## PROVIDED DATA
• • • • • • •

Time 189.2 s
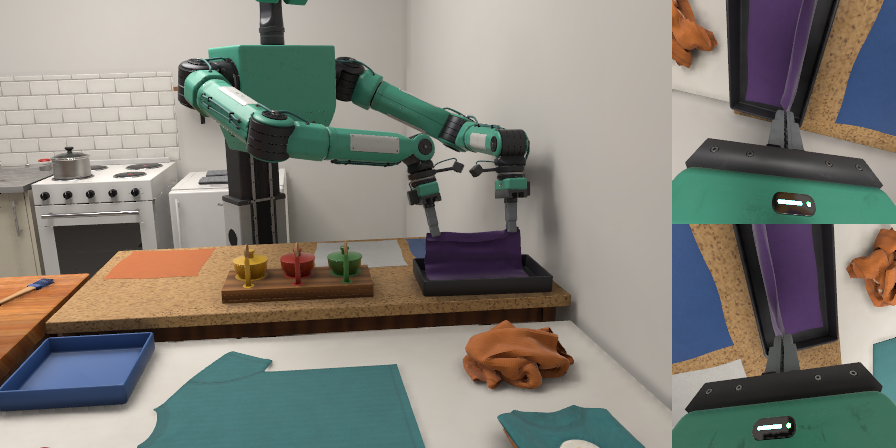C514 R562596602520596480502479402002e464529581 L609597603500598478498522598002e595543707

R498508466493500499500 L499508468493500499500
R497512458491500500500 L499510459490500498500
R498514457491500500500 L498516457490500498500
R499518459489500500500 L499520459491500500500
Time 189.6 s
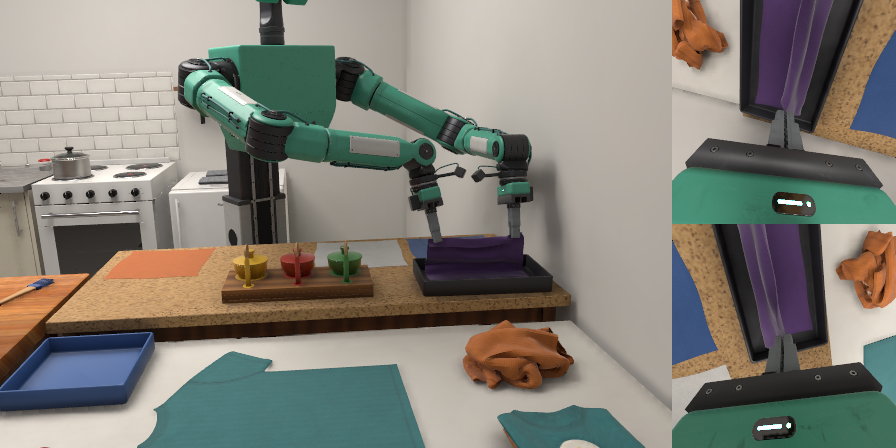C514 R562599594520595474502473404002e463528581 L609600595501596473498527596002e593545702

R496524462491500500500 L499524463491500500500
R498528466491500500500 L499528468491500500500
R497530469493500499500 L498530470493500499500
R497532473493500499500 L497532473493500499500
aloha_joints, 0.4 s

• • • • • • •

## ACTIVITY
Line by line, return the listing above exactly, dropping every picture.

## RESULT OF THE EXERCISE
Time 189.2 s
C514 R562596602520596480502479402002e464529581 L609597603500598478498522598002e595543707

R498508466493500499500 L499508468493500499500
R497512458491500500500 L499510459490500498500
R498514457491500500500 L498516457490500498500
R499518459489500500500 L499520459491500500500
Time 189.6 s
C514 R562599594520595474502473404002e463528581 L609600595501596473498527596002e593545702

R496524462491500500500 L499524463491500500500
R498528466491500500500 L499528468491500500500
R497530469493500499500 L498530470493500499500
R497532473493500499500 L497532473493500499500
aloha_joints, 0.4 s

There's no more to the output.